11. How should I evaluate OCR accuracy when models read board silkscreen, package logos, or partial markings in addition to the main text?

Evaluate OCR by separating the primary target text from extra text the model also captured. In the thread, some models correctly read the main marking but also added board silkscreen such as RXD and TXD pads, or captured logos like NXP. That behavior is useful if you want richer extraction, but it is an OCR failure if your prompt requires only the main visible text. Score exact target accuracy first, then treat extras as a second metric. [#21894362]

12. Why might Gemini 2.5 Pro return tags instead of OCR text even when the prompt says to only detect text on the image?

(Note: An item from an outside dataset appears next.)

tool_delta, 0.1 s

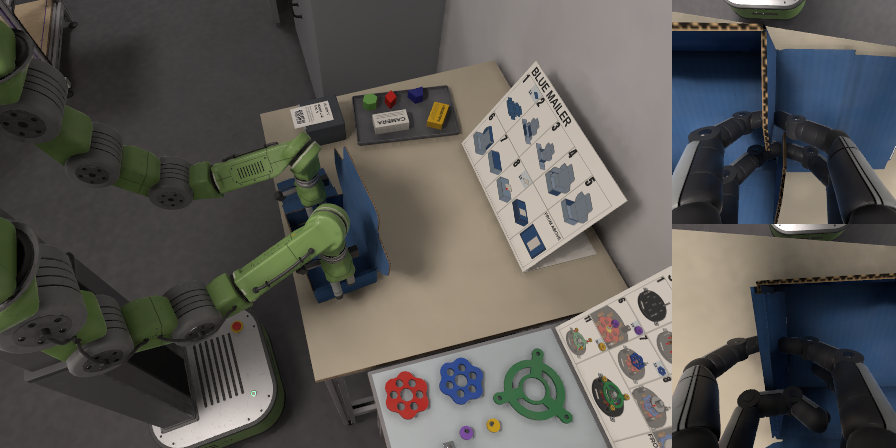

It can happen because vision LLMs sometimes follow image-understanding habits instead of the narrow output format. In the TDA2822M test, Gemini 2.5 Pro unexpectedly listed tags rather than transcribing text, even though the OCR prompt explicitly said "Do not write anything else." That is a format-control failure, not just a recognition mistake. It shows that even strong API models can break instruction fidelity on simple extraction tasks. [#21894362]

13. What practical results have users seen when testing Gemma 4 locally for electronics image tagging and OCR?

The practical result is that Gemma 4 is usable locally for simple OCR and basic electronics tagging, but not yet dependable enough for unsupervised precision work. It read many easy markings, stayed close on some harder chips, and produced solid tags on boards and simulators. It also missed details like LED, misread characters such as I versus 1, and invented tags such as SMD. The author’s conclusion is clear: reliability remains the main weakness, despite useful real-world progress. [#21894362]

14. Which models are most useful for identifying parts like TL431, IRFP460LC, LEDs, microswitches, USB connectors, and remote controls from photos?

No single model dominated every electronics object class in this thread. Models often recognized the broad object, such as remote control, but differed on fine detail. Some models read TL431 markings and even inferred a TO-92 package, while others failed or produced incorrect reasoning. IRFP460LC was easy in OCR, but tagging still produced false terms like IGBT. USB was recognized by several models, yet Gemma 4 reportedly missed the USB connector in that example. [#21894362]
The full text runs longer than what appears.